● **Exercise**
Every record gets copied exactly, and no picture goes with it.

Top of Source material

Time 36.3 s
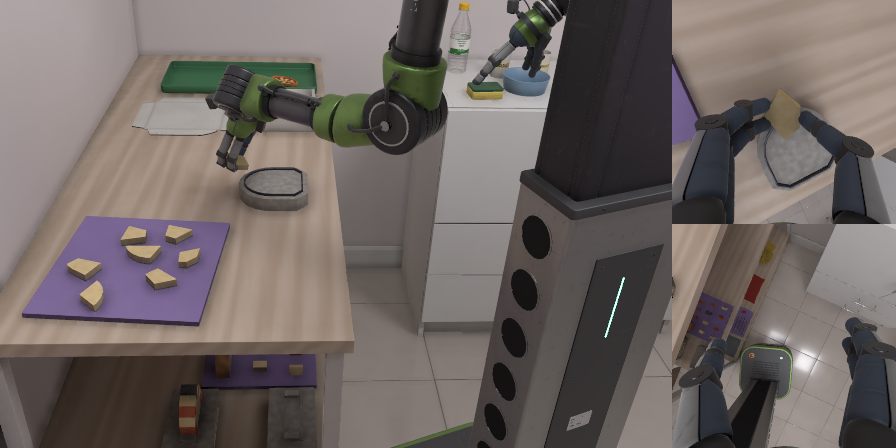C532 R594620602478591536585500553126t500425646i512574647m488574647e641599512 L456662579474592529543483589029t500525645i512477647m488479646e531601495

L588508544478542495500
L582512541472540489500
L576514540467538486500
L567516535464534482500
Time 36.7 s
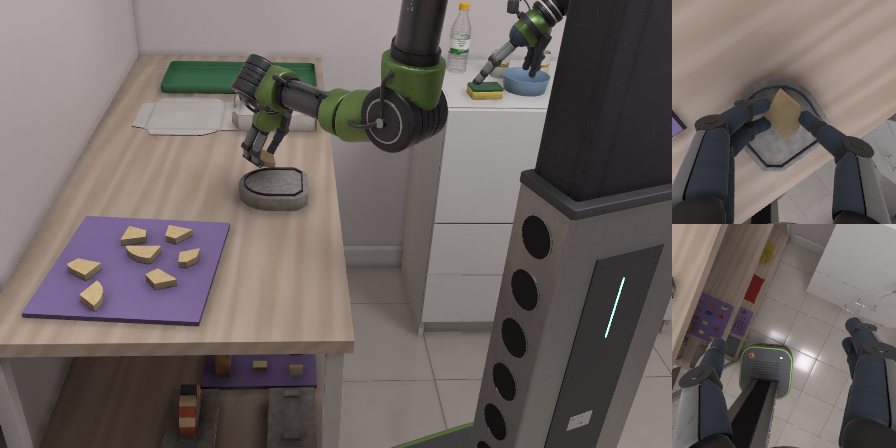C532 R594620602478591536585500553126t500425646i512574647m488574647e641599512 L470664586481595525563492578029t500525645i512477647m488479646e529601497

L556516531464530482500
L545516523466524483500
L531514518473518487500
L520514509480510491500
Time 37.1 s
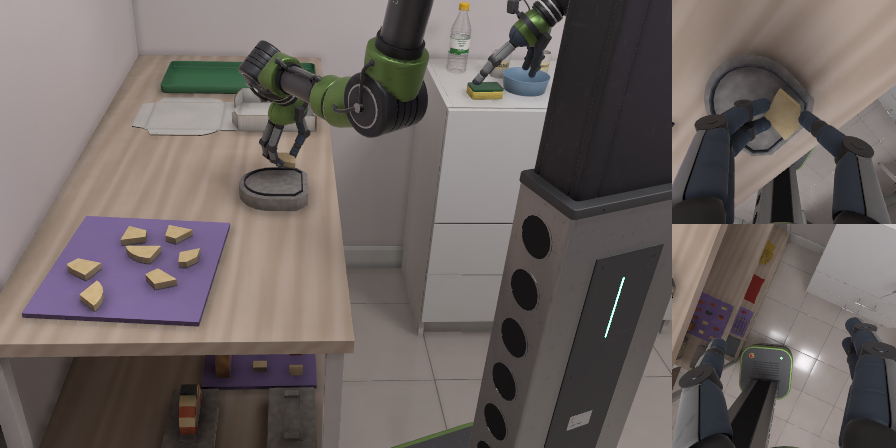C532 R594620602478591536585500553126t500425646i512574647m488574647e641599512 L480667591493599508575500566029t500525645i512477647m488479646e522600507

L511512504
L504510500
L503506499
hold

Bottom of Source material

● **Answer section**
Time 36.3 s
C532 R594620602478591536585500553126t500425646i512574647m488574647e641599512 L456662579474592529543483589029t500525645i512477647m488479646e531601495

L588508544478542495500
L582512541472540489500
L576514540467538486500
L567516535464534482500
Time 36.7 s
C532 R594620602478591536585500553126t500425646i512574647m488574647e641599512 L470664586481595525563492578029t500525645i512477647m488479646e529601497

L556516531464530482500
L545516523466524483500
L531514518473518487500
L520514509480510491500
Time 37.1 s
C532 R594620602478591536585500553126t500425646i512574647m488574647e641599512 L480667591493599508575500566029t500525645i512477647m488479646e522600507

L511512504
L504510500
L503506499
hold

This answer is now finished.